Today we’d like to introduce you to Dustin Brown.

So, before we jump into specific questions about the business, why don’t you give us some details about you and your story.
My passion for telling character-driven, socially conscious stories grew out of a rebellion towards the overly conservative culture of the small Southern town where I was raised. From as early as I can remember, I had a video camera in my hands. What started as “home movies” with a couple friends and my parent’s camcorder, developed into a lifelong passion. I studied filmmaking in undergrad at Santa Monica College and then the grad program in Directing at the American Film Institute. I’ve been fortunate to work in many aspects of the film industry, from an actor when I was young, to working for many years as an editor, and as a writer/director on many internationally recognized short films. Currently, I’m developing my first feature-length film, SOLIDARITY, based on the award-winning short.

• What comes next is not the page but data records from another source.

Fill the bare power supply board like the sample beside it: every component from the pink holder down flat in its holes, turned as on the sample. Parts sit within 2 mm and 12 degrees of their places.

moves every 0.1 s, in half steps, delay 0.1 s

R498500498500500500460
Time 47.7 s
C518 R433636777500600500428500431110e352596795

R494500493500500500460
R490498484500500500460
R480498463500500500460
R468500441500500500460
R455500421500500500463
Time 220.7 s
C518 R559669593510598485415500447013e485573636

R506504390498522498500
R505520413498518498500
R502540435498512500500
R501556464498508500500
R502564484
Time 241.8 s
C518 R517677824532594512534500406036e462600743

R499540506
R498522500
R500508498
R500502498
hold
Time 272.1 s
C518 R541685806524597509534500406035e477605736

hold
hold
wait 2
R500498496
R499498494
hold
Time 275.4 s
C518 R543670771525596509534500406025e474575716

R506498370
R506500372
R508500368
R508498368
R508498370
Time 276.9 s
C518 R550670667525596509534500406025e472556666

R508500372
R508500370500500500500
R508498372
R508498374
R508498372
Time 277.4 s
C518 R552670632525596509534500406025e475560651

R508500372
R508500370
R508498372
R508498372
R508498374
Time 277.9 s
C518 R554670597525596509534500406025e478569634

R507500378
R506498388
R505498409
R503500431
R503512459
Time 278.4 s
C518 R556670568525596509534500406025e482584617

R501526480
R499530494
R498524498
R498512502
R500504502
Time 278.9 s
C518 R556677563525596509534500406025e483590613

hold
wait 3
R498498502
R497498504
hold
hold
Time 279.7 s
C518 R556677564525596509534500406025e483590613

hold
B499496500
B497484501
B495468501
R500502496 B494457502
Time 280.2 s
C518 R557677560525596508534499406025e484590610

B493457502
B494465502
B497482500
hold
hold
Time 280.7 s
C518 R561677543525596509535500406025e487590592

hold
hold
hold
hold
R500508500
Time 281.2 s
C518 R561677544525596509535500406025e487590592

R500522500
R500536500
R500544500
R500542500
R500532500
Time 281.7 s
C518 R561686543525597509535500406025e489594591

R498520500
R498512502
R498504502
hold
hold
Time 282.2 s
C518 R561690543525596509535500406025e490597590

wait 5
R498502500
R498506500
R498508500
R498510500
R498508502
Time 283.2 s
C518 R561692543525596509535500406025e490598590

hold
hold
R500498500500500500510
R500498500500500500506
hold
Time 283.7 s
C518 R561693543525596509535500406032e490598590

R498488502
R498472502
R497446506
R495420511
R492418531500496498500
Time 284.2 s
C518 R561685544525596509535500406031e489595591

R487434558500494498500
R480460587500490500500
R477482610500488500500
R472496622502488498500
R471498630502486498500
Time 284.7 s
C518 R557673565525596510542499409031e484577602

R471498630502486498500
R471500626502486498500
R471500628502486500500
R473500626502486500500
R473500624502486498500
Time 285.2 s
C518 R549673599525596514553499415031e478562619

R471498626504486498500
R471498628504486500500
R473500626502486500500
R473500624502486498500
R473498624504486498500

Overall, has it been relatively smooth? If not, what were some of the struggles along the way?
Yes and no. Some films are easier to get made than others. You never really know how long it’ll take to get a project off the ground. The film industry is extremely competitive, and it takes a substantial amount of money to get a film made, but I’ve taken to heart the idea that “the obstacle is the way”. Often times struggle only makes you stronger and limitations force you to be more creative. I find absolute joy in the creative process, being on set, working with actors, the DP, the relationships, seeing the film come to life. That makes it all worthwhile.

Please tell us about Dustin Todd Films.
I started the social-impact production company Dustin Todd Films in 2007 – to tell stories that can inspire compassion and affect change. We’ve produced documentaries, music videos, branded content, but the real focus is on narrative storytelling with short and feature-length films. I’m most proud of several of the successful short films we’ve made: CLARITY, was my AFI thesis film, a sci-fi thriller, which had a great festival run and is currently getting distribution.

The film SOLIDARITY is an unflinching look at undocumented labor in Los Angeles through the eyes of a Mexican seamstress and a Lithuanian butcher, who don’t know each other, yet their lives become intimately connected. The film screened in competition at the 2014 Cannes Film Festival, was nominated for a BAFTA U.S. Student Film Award, and was recognized at festivals all over the world including winning Best Short Film at the San Diego Film Festival. As I mentioned, we’re currently making this film into a feature.

You can watch the short here:

If you had to go back in time and start over, would you have done anything differently?
It’s easy to look back and think what could I have done differently, wishing I had the knowledge then that I have now. But honestly, every success or failure is a learning process, failure is the best teacher, and with every film I’ve pushed myself to do something I’ve never done before. So I wouldn’t change much. I’m looking towards the future, to what’s to come.

What quality or characteristic do you feel is most important to your success?
Film has the incredible power to reach people across the world. It can have a profound influence on our culture, our worldview, and how we treat each other. As a writer/director, I feel a responsibility to have a positive impact and speak truth through the medium.
Making a film is ultimately about how you see the world. It’s personal expression. And what I see today is a world of great contrasts and contradictions. A humanity capable of such empathy and compassion, where our similarities far outweigh our differences; and yet, there’s so much injustice, so much hatred and hardship and these things are not by accident. They are designed by systems of power and exploitation, where capitalism has institutionalized greed and a brutal self interest. I see all this and I feel compelled to tell stories that radically cut against the grain, that expand our empathy. I believe in the transformative power of film. That’s how I find success in my work. When a film that’s personal to me resonates with others and brings people closer together, that’s success.